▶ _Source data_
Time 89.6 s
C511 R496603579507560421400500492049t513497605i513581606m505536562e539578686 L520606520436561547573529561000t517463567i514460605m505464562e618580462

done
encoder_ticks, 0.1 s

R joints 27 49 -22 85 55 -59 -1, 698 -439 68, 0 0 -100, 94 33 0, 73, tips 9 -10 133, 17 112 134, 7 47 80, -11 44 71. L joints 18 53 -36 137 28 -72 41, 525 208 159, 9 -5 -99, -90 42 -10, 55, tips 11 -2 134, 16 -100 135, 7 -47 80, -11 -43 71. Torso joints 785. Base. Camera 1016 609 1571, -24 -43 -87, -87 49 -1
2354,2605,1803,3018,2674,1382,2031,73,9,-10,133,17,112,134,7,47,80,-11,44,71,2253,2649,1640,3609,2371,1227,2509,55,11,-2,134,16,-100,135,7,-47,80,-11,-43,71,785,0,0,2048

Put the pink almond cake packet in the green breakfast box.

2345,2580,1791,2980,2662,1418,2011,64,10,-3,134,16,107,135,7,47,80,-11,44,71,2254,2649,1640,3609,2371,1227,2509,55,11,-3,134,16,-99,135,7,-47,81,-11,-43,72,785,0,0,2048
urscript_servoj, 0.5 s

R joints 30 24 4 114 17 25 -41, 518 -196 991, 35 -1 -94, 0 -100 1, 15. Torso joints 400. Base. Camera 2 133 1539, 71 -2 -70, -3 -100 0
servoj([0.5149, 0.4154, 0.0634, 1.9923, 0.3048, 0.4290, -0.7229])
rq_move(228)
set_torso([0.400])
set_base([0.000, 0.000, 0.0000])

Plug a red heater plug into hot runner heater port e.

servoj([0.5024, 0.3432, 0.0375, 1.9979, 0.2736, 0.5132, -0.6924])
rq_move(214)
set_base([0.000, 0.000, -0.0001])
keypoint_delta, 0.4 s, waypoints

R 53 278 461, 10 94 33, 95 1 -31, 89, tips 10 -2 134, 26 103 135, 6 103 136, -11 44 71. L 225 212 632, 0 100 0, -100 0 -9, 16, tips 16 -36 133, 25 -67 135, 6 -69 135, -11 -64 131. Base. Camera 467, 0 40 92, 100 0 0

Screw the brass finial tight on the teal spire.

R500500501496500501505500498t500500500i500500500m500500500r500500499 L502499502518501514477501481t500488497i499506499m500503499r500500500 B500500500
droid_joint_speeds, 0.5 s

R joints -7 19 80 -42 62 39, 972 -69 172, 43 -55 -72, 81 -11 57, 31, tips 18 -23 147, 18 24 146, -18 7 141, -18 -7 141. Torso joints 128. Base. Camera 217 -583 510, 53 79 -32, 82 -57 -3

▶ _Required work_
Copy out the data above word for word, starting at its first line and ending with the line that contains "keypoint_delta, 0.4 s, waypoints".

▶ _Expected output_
Time 89.6 s
C511 R496603579507560421400500492049t513497605i513581606m505536562e539578686 L520606520436561547573529561000t517463567i514460605m505464562e618580462

done
encoder_ticks, 0.1 s

R joints 27 49 -22 85 55 -59 -1, 698 -439 68, 0 0 -100, 94 33 0, 73, tips 9 -10 133, 17 112 134, 7 47 80, -11 44 71. L joints 18 53 -36 137 28 -72 41, 525 208 159, 9 -5 -99, -90 42 -10, 55, tips 11 -2 134, 16 -100 135, 7 -47 80, -11 -43 71. Torso joints 785. Base. Camera 1016 609 1571, -24 -43 -87, -87 49 -1
2354,2605,1803,3018,2674,1382,2031,73,9,-10,133,17,112,134,7,47,80,-11,44,71,2253,2649,1640,3609,2371,1227,2509,55,11,-2,134,16,-100,135,7,-47,80,-11,-43,71,785,0,0,2048

Put the pink almond cake packet in the green breakfast box.

2345,2580,1791,2980,2662,1418,2011,64,10,-3,134,16,107,135,7,47,80,-11,44,71,2254,2649,1640,3609,2371,1227,2509,55,11,-3,134,16,-99,135,7,-47,81,-11,-43,72,785,0,0,2048
urscript_servoj, 0.5 s

R joints 30 24 4 114 17 25 -41, 518 -196 991, 35 -1 -94, 0 -100 1, 15. Torso joints 400. Base. Camera 2 133 1539, 71 -2 -70, -3 -100 0
servoj([0.5149, 0.4154, 0.0634, 1.9923, 0.3048, 0.4290, -0.7229])
rq_move(228)
set_torso([0.400])
set_base([0.000, 0.000, 0.0000])

Plug a red heater plug into hot runner heater port e.

servoj([0.5024, 0.3432, 0.0375, 1.9979, 0.2736, 0.5132, -0.6924])
rq_move(214)
set_base([0.000, 0.000, -0.0001])
keypoint_delta, 0.4 s, waypoints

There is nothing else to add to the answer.